By Yasemin Saplakoglu | Staff WriterLIVE SCIENCE – May 15, 2020 | If there’s a single clear note rising from the cacophony of coronavirus news, it’s that the pandemic will not end without a vaccine. Though dozens of vaccine candidates are in the works, some hopping through clinical trial phases at an unprecedented speed, infectious disease experts are saying that it will take at least 12 to 18 months until a coronavirus vaccine could be ready for use in the general public — and that’s in the best-case scenarios.
(Image: © Shutterstock)But experts are now proposing a slightly outlandish, ethically questionable idea: a so-called “human challenge study” that would deliberately expose volunteers to the coronavirus to quickly understand whether or not candidate vaccines work and if they are safe. More than 20,000 people around the world have already expressed interest in participating in such a challenge, if it were ever to be brought to light.

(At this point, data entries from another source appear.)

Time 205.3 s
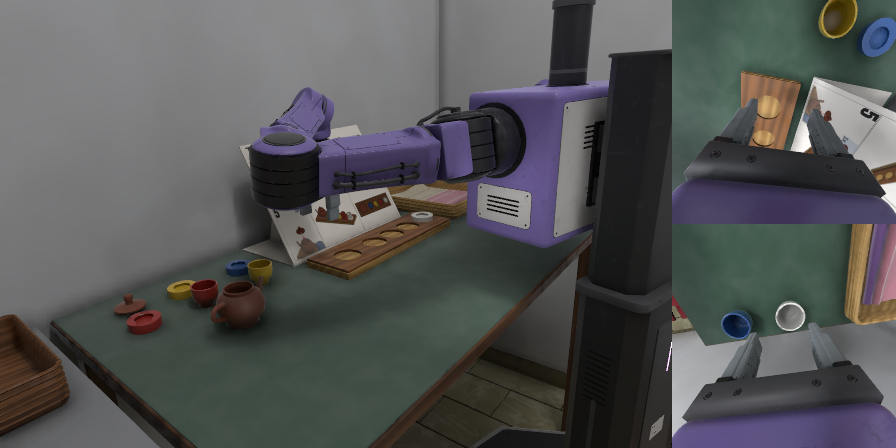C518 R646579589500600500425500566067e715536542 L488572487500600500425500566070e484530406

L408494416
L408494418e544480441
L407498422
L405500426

“I just want this to be solved already,” a person from Romania wrote on a website called 1daysooner, an online initiative that’s tallying the number of people who would volunteer for a human challenge trial. An individual from Kenya also expressed willingness to participate, writing on the site: “I am a journalist who reports in and on the developing world, and participating would both allow me to perhaps contribute in a small way to helping the sorts of people I report on.”
Such human challenge studies are risky for the volunteers, so they aren’t typically conducted — but they have been done before. In 2018, researchers at Saint Louis University in Missouri created what they dubbed “Hotel Influenza” to house volunteers and deliberately expose them to the flu in order to test the efficacy of flu vaccines, according to a previous Live Science report.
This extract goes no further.